When your subnet lacks sufficient IP addresses for surge nodes and pods, node provisioning fails with errors like SubnetIsFull. Solutions include:

  • Calculate IP needs: Use the IP calculation formula to determine required subnet size.

  • Reclaim unused IPs: Clean up unused resources in the subnet.

  • Expand subnet size: Increase the subnet's address space to accommodate extra IPs. For example, from /24 to /22.

  • Lower maxSurge value: Reduce the number of surge nodes to decrease IP requirements.

  • Reduce maxPods per node: Free up IP addresses by lowering the maximum number of pods per node. You can update this setting using the az aks nodepool update command. For example:

    az aks nodepool update \
      --resource-group <resource-group-name> \
      --cluster-name <cluster-name> \
      --name <node-pool-name> \
      --max-pods 50
    

Cost optimization strategies for AKS upgrades

The following sections outline strategies to optimize costs during AKS upgrades:

Minimize surge costs

  • Use lower maxSurge values: Reduces temporary node costs but might increase upgrade duration.
  • Schedule upgrades during off-peak hours: Take advantage of lower compute costs during off-peak times. Faster upgrades mean fewer hours of surge node billing.
  • Use spot instances for non-production workloads: If applicable, configure node pools with spot instances to reduce costs during upgrades.
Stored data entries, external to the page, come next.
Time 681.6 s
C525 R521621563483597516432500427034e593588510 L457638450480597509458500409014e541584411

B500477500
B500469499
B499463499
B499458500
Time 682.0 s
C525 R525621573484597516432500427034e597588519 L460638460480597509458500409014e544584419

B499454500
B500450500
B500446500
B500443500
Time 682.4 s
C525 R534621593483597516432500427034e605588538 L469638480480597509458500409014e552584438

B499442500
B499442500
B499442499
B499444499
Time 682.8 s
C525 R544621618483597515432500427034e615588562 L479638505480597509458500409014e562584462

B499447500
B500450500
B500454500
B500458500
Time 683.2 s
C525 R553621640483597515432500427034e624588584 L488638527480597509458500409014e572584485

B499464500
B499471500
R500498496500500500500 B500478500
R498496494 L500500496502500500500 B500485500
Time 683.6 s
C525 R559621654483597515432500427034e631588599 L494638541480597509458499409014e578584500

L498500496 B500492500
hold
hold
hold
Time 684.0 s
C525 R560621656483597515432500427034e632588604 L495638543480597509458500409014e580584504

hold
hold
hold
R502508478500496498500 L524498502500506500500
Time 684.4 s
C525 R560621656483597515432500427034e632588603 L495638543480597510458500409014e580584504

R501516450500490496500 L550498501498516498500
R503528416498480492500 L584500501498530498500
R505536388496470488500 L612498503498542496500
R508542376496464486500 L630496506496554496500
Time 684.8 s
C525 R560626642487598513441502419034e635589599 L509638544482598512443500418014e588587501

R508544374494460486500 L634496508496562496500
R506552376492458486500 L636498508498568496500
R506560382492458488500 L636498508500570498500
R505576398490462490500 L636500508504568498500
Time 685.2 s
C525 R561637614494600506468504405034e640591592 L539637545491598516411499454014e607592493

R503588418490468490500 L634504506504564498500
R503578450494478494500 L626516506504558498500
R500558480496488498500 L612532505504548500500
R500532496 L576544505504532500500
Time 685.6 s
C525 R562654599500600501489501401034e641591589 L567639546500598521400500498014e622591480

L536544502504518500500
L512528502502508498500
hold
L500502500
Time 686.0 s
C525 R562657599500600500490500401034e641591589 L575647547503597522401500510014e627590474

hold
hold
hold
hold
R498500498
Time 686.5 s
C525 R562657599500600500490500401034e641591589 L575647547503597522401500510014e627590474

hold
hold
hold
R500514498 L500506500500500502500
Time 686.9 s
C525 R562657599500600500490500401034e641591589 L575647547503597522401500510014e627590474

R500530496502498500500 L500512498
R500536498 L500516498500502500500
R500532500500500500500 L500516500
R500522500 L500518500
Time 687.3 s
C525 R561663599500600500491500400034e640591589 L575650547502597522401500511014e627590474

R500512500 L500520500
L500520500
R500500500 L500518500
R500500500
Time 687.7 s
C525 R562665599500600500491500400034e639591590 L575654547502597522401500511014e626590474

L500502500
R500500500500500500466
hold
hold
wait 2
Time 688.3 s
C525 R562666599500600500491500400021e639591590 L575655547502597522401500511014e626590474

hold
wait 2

Balance upgrade speed and cost

The following table outlines priorities for different upgrade strategies, recommended settings, and trade-offs:

Priority Recommended settings Trade-offs
Minimize cost maxSurge=1, longer upgrade window Slower upgrades
Balance cost and speed maxSurge=33%, Planned Maintenance Moderate costs and speed
Maximize speed maxSurge=50% or higher Higher temporary costs due to more surge nodes

Monitor upgrade costs

Track the cost associated with AKS upgrades using the following methods:

  • Tag surge resources: AKS automatically tags surge nodes. Use these tags to filter and analyze costs in Azure Cost Management.
  • Use Azure Cost Management: Monitor and analyze costs related to AKS upgrades, focusing on surge node expenses.
  • Set up budgets and alerts: Create budgets in Azure Cost Management to monitor upgrade-related expenses and receive alerts when approaching budget limits.

Planning checklist for AKS upgrades

Before initiating an AKS upgrade, use the following checklist to ensure proper capacity and cost planning:

  • [ ] Quota: Sufficient VM cores for current + surge nodes.
  • [ ] Subnet IPs: Enough addresses for all nodes and pods.
  • [ ] SKU availability: Target VM size available in region.
  • [ ] Budget: Allocated for temporary surge resources.
  • [ ] Maintenance window: Scheduled for optimal capacity availability.